Tak zazwyczaj jest, że myślimy krótko, znaczy się nie perspektywicznie.
Co jest lepsze? Wydać teraz kasę na przystosowanie budynku do ZL II i mieć święty spokój, czy myśleć o oszczędnościach, a jak (nie daj Bóg) będzie ewakuacja przy jakiejkolwiek akcji to tłumaczyć się dlaczego ludzie nie zdołali i nie zdążyli wyjść??

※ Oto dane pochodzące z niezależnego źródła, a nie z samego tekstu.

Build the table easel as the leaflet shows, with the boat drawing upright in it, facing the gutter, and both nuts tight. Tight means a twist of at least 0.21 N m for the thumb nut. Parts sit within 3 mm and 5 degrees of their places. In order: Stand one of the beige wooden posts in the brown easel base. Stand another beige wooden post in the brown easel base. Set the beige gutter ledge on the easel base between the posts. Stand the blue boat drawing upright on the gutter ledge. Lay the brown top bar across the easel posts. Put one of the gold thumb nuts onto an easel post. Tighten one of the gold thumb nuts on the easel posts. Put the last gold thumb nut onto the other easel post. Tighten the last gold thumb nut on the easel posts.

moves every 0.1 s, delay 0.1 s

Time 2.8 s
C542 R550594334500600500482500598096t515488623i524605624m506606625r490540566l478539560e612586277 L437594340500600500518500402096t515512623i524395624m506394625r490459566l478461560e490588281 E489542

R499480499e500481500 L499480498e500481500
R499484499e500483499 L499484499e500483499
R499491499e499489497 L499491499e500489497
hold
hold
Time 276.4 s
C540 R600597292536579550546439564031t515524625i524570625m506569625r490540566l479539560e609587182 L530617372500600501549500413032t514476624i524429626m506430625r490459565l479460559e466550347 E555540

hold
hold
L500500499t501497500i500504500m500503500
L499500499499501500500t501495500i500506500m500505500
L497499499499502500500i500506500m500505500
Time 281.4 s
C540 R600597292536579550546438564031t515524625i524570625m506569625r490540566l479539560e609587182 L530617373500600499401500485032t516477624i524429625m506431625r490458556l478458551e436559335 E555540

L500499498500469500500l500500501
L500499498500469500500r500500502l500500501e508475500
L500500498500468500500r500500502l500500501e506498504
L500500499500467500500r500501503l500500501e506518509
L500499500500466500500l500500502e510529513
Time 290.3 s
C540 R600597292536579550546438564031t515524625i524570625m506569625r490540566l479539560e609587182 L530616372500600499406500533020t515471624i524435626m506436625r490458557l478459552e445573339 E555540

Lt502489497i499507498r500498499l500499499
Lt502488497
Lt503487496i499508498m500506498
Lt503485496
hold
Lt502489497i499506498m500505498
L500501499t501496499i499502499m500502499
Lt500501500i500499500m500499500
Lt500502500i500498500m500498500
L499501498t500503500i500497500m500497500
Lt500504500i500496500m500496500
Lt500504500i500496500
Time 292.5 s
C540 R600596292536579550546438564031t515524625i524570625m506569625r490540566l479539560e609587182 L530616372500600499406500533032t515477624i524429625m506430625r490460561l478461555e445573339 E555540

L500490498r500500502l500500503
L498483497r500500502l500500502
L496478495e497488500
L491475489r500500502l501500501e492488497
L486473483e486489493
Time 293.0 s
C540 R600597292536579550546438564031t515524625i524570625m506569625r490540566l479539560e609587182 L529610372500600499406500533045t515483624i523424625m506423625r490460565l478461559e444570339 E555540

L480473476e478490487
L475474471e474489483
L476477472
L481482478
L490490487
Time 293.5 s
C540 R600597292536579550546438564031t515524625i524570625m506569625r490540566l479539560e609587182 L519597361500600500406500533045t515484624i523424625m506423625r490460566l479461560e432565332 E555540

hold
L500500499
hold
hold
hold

Przepraszam, ale według mnie to jest czysto po polsku. Najlepiej teraz "hulać ile się da i wydawać całą zarobioną kasę, a na emeryturze narzekać, że państwo nie daje". Czyli jednym słowem inwestorzy nie myślą o tzw. "spokojnym dole brzucha" tylko szukają na czym by tu zaoszczędzić.
Nadal obstaję przy ZL II.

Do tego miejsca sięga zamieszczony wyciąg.